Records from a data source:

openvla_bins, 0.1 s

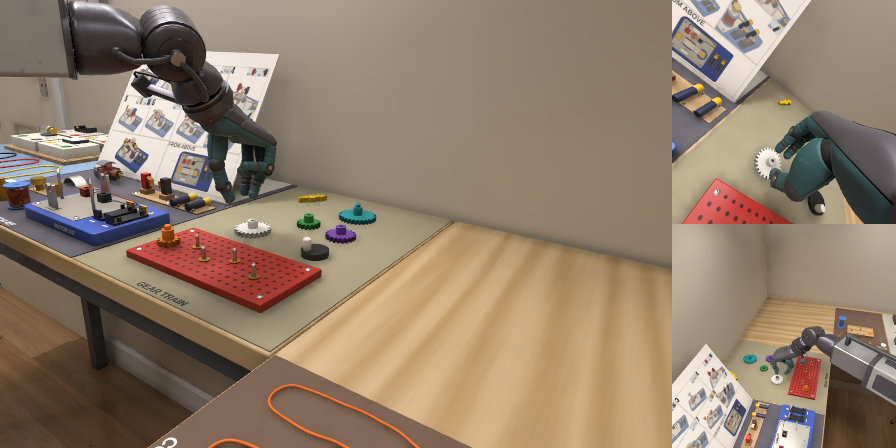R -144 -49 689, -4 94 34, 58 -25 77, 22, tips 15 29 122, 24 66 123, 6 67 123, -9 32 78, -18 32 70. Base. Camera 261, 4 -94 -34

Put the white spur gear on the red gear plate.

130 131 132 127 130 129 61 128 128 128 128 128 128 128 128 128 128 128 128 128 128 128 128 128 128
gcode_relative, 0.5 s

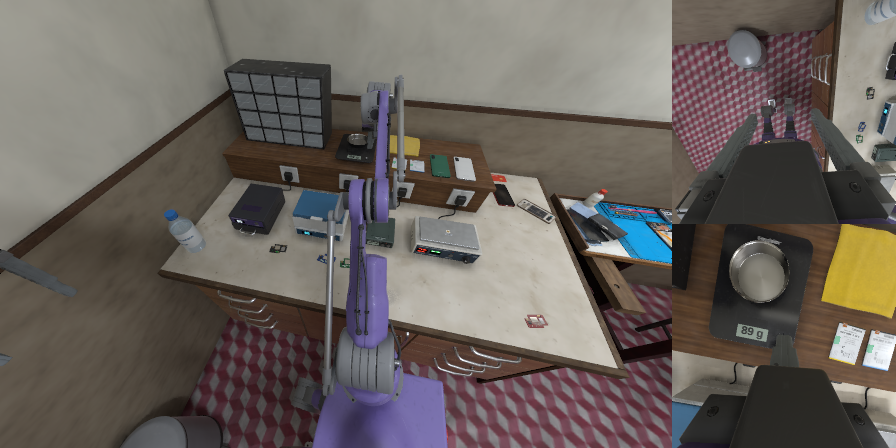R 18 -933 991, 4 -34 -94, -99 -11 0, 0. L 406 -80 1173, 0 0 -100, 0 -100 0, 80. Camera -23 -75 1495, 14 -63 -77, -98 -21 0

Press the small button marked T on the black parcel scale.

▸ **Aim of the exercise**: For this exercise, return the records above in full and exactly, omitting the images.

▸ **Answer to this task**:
openvla_bins, 0.1 s

R -144 -49 689, -4 94 34, 58 -25 77, 22, tips 15 29 122, 24 66 123, 6 67 123, -9 32 78, -18 32 70. Base. Camera 261, 4 -94 -34

Put the white spur gear on the red gear plate.

130 131 132 127 130 129 61 128 128 128 128 128 128 128 128 128 128 128 128 128 128 128 128 128 128
gcode_relative, 0.5 s

R 18 -933 991, 4 -34 -94, -99 -11 0, 0. L 406 -80 1173, 0 0 -100, 0 -100 0, 80. Camera -23 -75 1495, 14 -63 -77, -98 -21 0

Press the small button marked T on the black parcel scale.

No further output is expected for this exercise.